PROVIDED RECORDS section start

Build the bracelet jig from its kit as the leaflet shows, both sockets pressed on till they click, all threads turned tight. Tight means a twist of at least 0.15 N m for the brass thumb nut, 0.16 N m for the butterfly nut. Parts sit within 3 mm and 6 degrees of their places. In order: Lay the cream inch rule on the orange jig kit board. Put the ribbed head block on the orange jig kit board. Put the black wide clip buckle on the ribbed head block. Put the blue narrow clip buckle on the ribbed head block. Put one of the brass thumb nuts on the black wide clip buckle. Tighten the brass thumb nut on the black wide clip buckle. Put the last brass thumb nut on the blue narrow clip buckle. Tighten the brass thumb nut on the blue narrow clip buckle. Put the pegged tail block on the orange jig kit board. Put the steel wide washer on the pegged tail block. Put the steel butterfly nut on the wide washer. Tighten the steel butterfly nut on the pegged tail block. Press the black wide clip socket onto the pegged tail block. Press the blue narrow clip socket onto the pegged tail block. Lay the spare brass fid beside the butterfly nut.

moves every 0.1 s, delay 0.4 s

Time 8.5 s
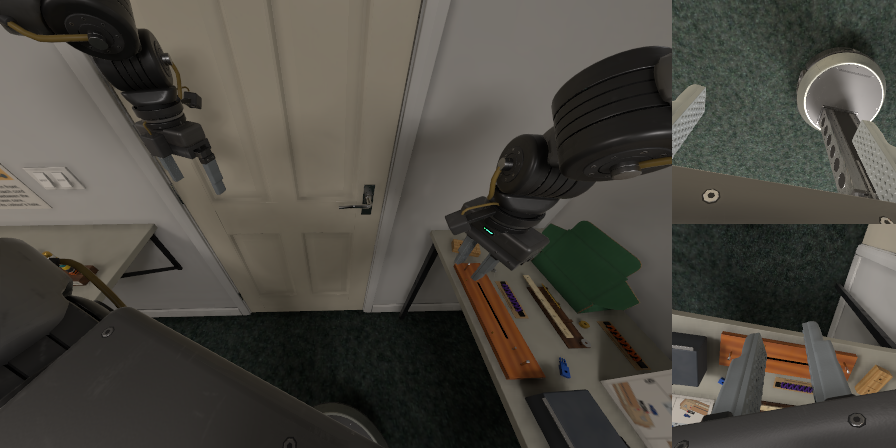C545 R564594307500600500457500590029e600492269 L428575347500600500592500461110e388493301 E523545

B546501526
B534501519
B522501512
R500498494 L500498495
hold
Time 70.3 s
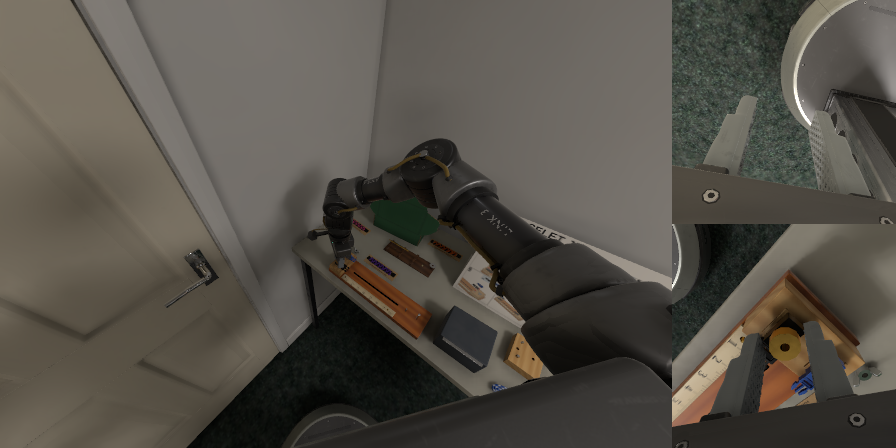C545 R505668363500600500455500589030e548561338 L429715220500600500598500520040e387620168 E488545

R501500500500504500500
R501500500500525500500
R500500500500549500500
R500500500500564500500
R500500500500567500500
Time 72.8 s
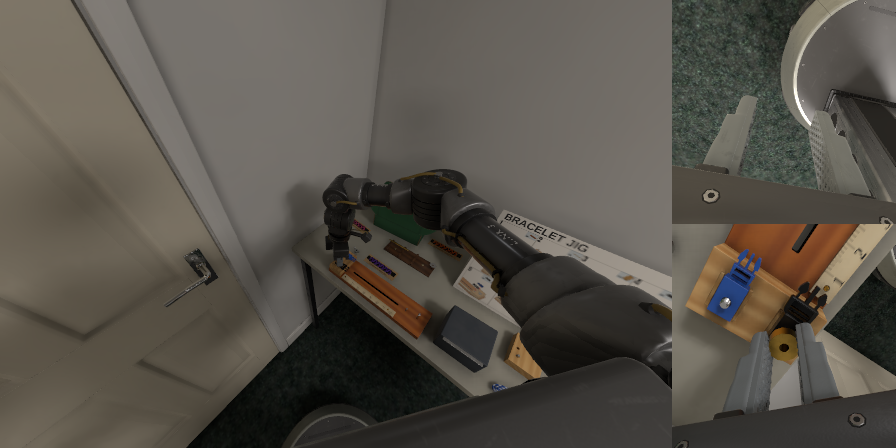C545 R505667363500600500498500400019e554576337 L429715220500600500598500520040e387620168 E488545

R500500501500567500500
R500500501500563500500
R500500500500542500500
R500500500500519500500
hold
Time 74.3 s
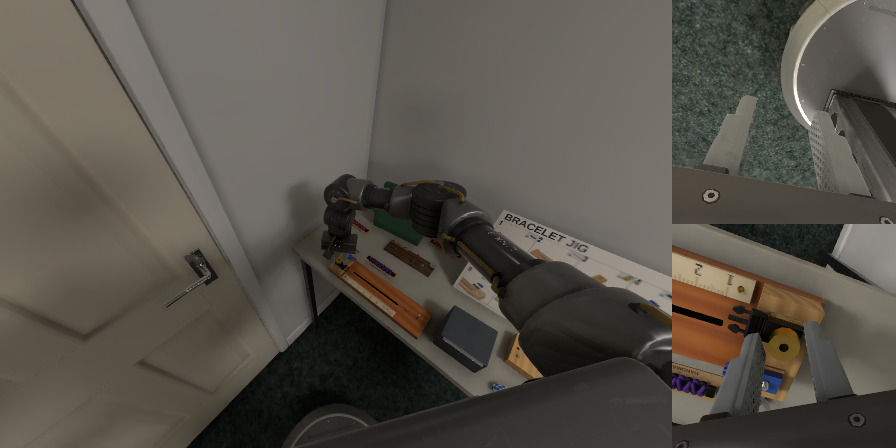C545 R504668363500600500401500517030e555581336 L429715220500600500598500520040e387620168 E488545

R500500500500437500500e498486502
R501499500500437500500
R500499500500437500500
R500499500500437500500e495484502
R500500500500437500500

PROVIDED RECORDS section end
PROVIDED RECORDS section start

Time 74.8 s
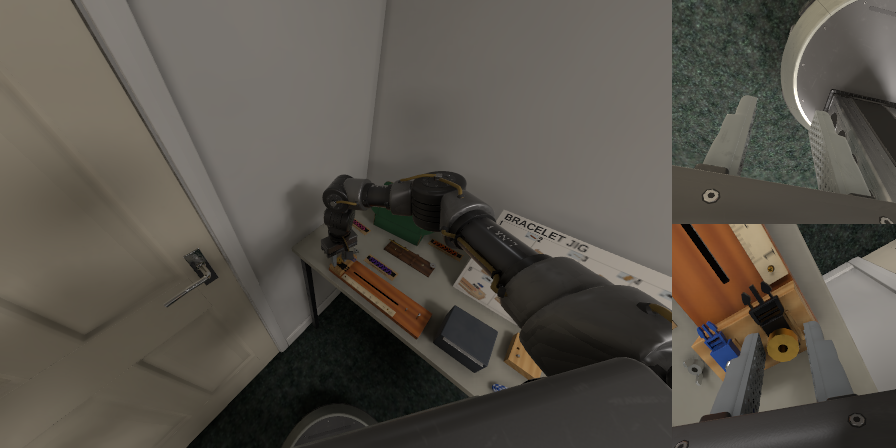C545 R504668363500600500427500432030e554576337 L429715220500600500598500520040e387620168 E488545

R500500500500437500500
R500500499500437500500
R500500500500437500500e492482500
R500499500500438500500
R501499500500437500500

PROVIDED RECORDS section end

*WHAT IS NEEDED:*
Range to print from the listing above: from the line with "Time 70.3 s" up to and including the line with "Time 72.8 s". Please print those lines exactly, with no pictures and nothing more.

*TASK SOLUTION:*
Time 70.3 s
C545 R505668363500600500455500589030e548561338 L429715220500600500598500520040e387620168 E488545

R501500500500504500500
R501500500500525500500
R500500500500549500500
R500500500500564500500
R500500500500567500500
Time 72.8 s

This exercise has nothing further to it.